A bancada governista na Assembleia Legislativa do Paraná admitiu, nesta segunda-feira 8, que a CPI para investigar as empresas de pedágio será aberta no próximo dia 17 de julho. O presidente da Casa, Valdir Rossoni (PSDB), confirmou a inexorabilidade da comissão diante do aumento de protestos contra o pedágio no estado.

A abertura da CPI do Pedágio vai se concretizar graças a mobilização externa à  Assembleia, que relutava em investigar o lucro exorbitante das concessionárias.

O presidente da Federação das Indústrias do Paraná (Fiep), Edson Campagnolo, comemorou a notícia sobre a instalação da comissão de investigação. Segundo ele, a sociedade e as ruas clamam por transparência nas coisas públicas. “Há um desconforto nessa questão do pedágio que incomoda a sociedade e o setor produtivo”, disse o empresário, um dos principais defensores da instalação da CPI.

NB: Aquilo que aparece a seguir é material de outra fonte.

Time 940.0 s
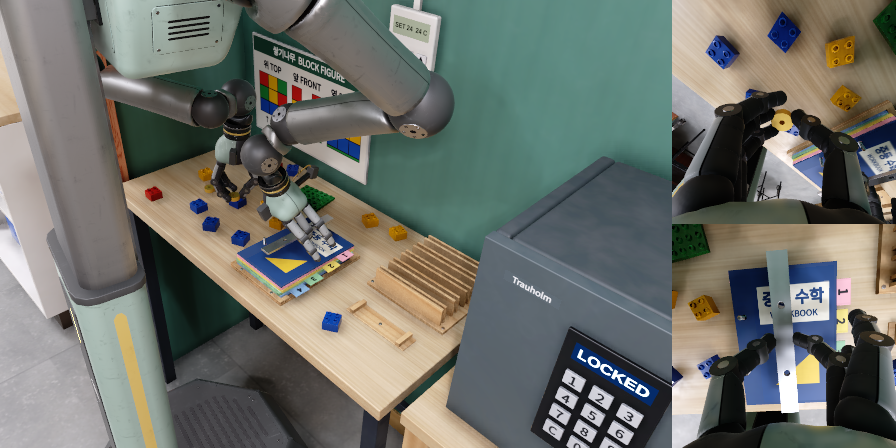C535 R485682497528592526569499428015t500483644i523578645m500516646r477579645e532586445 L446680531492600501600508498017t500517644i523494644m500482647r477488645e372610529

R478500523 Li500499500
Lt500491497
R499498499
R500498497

Nas últimas semanas, várias manifestações pipocaram pelo interior do Paraná contra o pedágio. Houve invasão de praças, furo nas cancelas de cobrança e, para amanhã, terça-feira 9, um grupo de londrinenses se dirige até a Assembleia cobrando pela CPI.

Além da CPI, proposta originalmente pelo deputado Nelson Luersen (PDT), também existe a de instalação de “pedagiômetros” em tempo real nas 27 praças de pedágio para auferir a quantidade que as concessionárias lucram e redefinir o preço da tarifa. Há quem defenda R$ 1 — e nada mais.